Kemudian perlu juga diperhatikan bawa gugus ester dari metil ester dapat berikatan ionik dengan mineral pada adsorben sehingga meyebabkan metil ester akan teradsorpsi sementara.
Pada penelitian ini juga diduga bahwa adsorpsi yang terjadi adalah molekul yang teradsorpsi yaitu karotenoid dan metil ester tak jenuh berkompetisi memperebutkan sisi aktif dari adsorben, dan juga pelarut dan adsorben berkompetisi merebutkan adsorbat yang teradsorpsi. Banyaknya permukaan aktif adsorben yang berinteraksi dengan sampel dan tersedianya permukaan interaksi yang lebih luas menyebabkan jumlah sampel yang sedikit
menghasilkan konsentrat karotenoid dengan konsentrasi yang tinggi (Arisurya, 2009)

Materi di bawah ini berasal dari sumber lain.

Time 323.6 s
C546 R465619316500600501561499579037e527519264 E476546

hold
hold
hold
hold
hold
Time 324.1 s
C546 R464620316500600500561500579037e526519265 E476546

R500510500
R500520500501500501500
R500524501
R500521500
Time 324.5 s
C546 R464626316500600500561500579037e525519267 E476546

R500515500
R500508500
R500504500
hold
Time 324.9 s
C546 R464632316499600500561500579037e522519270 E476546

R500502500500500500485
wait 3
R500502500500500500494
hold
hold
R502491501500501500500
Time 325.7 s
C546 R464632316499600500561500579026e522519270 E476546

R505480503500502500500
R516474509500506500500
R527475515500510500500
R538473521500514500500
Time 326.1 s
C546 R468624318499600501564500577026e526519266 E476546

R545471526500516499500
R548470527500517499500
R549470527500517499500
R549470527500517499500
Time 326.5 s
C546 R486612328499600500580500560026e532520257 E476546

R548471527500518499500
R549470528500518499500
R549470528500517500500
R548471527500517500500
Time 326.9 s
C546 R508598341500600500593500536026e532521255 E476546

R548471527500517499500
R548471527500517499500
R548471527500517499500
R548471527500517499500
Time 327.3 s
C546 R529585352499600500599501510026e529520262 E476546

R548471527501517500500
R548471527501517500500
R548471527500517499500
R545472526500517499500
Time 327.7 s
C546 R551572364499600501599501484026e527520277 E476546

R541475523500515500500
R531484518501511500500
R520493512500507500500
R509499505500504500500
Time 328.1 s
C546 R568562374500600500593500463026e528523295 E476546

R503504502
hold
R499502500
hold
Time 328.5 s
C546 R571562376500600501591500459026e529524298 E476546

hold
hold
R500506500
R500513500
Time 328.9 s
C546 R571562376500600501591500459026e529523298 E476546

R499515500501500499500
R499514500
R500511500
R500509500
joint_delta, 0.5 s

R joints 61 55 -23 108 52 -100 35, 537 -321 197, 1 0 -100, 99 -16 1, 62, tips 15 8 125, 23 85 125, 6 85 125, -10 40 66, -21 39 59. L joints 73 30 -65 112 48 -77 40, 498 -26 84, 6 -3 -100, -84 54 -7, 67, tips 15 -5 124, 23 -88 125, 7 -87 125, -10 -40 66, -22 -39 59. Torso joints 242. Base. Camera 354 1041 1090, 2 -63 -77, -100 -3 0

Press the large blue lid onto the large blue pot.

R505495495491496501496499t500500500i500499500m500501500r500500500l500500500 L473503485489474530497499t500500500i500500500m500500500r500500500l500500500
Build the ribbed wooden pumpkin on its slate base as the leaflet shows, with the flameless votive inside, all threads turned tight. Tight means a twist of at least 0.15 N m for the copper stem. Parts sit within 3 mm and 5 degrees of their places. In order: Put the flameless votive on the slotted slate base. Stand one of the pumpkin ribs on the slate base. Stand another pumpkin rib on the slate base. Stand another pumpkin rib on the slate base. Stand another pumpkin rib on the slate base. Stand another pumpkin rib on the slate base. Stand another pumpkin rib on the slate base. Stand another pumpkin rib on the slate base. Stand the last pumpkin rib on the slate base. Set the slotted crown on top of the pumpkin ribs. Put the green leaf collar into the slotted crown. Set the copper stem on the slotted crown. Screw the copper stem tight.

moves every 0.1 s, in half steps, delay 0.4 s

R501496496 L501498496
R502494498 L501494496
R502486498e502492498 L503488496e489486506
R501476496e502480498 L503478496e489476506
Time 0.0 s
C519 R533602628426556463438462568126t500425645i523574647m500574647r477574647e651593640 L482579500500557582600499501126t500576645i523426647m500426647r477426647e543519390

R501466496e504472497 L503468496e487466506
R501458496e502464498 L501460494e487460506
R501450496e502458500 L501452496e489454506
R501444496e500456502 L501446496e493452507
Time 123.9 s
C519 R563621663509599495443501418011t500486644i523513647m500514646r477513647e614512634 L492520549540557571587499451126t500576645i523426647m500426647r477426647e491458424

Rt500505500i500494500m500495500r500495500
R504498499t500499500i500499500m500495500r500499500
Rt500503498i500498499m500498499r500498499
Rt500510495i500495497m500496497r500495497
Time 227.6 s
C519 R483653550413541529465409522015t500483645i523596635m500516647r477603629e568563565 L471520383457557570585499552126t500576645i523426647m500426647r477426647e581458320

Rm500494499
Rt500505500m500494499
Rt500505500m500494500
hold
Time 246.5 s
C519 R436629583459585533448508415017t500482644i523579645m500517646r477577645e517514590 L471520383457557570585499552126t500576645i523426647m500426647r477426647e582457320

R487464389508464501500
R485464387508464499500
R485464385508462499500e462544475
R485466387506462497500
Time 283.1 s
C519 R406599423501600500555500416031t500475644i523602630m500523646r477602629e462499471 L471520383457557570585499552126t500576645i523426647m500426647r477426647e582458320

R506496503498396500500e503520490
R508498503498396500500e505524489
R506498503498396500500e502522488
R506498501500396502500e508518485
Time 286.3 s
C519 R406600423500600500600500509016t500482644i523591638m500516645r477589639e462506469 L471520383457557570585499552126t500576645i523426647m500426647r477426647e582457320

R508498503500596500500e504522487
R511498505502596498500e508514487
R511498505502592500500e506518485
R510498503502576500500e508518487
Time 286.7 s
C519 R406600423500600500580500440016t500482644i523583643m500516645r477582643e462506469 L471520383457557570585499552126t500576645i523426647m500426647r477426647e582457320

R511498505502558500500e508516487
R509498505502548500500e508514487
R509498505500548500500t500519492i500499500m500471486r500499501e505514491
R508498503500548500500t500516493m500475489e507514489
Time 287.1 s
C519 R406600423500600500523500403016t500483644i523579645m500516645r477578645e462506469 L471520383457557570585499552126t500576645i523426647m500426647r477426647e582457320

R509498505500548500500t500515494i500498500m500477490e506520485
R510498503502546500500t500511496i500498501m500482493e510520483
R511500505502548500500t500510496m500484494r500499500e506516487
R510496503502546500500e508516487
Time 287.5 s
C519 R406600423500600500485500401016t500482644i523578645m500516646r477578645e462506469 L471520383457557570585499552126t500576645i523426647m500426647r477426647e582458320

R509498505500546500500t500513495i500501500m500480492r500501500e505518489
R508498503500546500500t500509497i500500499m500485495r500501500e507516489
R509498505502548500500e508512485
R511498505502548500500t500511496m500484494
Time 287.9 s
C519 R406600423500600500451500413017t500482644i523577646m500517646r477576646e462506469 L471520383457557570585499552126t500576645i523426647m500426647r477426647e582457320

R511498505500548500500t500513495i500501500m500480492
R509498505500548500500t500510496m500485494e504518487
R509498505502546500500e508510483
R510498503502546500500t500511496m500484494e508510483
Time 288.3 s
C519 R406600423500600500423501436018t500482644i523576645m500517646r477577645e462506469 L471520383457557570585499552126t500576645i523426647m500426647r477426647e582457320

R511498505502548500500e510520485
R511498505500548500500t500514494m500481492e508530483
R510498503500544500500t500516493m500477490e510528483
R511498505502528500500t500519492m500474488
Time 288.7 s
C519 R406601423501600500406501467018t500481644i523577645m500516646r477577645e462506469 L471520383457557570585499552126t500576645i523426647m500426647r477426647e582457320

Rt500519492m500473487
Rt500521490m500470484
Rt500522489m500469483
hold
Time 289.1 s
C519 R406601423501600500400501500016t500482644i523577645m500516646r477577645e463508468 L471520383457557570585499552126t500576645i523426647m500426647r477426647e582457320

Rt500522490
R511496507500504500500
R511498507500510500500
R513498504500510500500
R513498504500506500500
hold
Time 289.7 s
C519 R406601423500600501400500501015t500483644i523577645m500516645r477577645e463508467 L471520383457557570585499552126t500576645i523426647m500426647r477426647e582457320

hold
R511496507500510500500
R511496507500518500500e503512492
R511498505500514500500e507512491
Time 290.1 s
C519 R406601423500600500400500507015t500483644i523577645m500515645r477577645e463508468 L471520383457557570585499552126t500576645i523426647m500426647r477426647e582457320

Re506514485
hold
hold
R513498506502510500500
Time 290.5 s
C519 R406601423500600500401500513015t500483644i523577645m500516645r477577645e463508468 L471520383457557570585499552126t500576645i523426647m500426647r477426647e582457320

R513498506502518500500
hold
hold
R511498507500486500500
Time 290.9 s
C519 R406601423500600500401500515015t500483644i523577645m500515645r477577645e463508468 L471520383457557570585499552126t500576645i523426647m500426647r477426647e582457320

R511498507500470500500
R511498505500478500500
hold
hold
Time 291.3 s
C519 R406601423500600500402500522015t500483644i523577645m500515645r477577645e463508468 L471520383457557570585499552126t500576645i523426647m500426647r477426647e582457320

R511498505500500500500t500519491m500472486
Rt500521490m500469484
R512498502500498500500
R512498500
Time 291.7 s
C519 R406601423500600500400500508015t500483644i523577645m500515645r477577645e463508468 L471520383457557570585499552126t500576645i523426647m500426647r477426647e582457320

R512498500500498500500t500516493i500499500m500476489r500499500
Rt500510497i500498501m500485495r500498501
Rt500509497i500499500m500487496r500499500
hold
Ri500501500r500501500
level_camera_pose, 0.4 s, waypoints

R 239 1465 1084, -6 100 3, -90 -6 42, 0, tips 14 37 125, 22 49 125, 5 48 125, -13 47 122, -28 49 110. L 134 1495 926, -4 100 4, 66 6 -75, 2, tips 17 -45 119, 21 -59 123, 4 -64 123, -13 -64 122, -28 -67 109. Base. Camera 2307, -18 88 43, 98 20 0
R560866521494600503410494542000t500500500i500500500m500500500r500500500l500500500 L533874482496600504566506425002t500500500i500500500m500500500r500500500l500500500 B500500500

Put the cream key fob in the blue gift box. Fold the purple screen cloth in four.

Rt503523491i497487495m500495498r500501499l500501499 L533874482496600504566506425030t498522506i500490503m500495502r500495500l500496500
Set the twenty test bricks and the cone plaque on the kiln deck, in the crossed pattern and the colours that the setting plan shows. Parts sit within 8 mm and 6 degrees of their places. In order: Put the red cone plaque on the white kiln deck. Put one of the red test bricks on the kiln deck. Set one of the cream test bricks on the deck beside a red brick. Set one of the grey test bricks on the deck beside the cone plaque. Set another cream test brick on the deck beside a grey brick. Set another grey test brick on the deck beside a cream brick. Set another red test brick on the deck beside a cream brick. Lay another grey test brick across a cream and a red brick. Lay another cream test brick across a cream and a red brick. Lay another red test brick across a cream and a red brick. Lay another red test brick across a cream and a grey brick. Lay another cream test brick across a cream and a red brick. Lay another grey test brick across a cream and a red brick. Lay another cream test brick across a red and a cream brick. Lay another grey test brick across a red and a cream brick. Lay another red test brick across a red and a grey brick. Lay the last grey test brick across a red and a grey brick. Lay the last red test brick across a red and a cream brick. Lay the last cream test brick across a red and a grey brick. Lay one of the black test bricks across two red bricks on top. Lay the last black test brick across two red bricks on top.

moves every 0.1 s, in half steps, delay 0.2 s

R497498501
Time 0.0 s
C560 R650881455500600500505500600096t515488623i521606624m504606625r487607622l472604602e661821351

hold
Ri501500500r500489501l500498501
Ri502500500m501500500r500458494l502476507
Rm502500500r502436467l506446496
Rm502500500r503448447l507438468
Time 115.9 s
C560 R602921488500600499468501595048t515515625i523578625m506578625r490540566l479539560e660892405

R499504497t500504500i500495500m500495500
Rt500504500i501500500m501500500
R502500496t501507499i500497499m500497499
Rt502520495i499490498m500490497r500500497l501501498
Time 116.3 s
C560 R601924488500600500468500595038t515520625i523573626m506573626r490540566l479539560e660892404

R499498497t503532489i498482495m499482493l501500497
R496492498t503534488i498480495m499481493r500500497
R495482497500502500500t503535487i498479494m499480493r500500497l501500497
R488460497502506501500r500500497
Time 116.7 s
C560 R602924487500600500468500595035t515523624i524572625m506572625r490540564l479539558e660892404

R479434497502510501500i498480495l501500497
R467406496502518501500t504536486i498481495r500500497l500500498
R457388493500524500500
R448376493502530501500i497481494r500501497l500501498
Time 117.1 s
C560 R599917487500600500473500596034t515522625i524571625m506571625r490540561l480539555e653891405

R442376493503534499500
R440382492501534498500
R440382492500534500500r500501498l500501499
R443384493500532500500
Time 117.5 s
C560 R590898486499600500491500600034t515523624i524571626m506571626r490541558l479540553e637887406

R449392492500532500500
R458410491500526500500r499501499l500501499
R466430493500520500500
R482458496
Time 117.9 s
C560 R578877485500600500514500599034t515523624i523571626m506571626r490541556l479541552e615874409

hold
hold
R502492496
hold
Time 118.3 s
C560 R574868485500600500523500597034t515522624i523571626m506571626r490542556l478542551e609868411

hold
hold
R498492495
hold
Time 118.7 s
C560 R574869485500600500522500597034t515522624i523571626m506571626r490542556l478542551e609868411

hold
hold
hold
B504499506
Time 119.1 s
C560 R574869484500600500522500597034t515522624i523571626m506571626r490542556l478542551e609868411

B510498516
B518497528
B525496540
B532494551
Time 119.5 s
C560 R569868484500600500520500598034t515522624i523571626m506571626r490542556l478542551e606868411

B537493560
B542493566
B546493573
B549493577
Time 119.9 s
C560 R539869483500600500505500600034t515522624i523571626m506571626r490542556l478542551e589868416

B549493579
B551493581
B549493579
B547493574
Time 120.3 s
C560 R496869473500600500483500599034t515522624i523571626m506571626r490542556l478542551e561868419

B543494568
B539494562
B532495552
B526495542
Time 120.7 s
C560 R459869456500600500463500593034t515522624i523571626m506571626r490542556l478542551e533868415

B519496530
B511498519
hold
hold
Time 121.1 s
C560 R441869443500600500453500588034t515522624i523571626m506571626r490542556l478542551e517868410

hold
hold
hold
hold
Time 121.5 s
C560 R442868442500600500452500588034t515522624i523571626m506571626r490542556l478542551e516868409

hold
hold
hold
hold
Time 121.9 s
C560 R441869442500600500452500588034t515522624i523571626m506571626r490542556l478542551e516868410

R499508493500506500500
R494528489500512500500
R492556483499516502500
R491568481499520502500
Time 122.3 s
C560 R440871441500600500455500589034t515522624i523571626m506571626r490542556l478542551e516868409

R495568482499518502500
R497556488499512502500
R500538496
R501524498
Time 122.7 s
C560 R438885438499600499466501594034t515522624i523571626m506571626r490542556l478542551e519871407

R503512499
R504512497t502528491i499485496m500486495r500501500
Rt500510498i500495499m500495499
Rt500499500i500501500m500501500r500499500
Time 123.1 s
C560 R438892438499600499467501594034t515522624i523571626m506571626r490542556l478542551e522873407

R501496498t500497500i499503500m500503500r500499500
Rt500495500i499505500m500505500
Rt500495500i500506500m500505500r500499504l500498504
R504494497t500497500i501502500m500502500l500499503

Recovery yang tinggi terjadi karena karotenoid tidak terjerap optimal
akibat ketidakmampuan adsorben mengadsorpsi komponen karotenoid dan non karotenoid. Hal ini diduga terjadi karena permukaan aktif adsorben yang berinteraksi dengan bahan yang diadsorpsi semakin sedikit (Gortner, 1953)
Interaksi yang terjadi pada proses sorpsi menurut Robands et al (1994) biasanya berupa ikatan antar molekul yang lemah, misalnya ikatan van der walls dan ikatan hidrogen dan pada beberapa kasus terjadi ikatan ionik.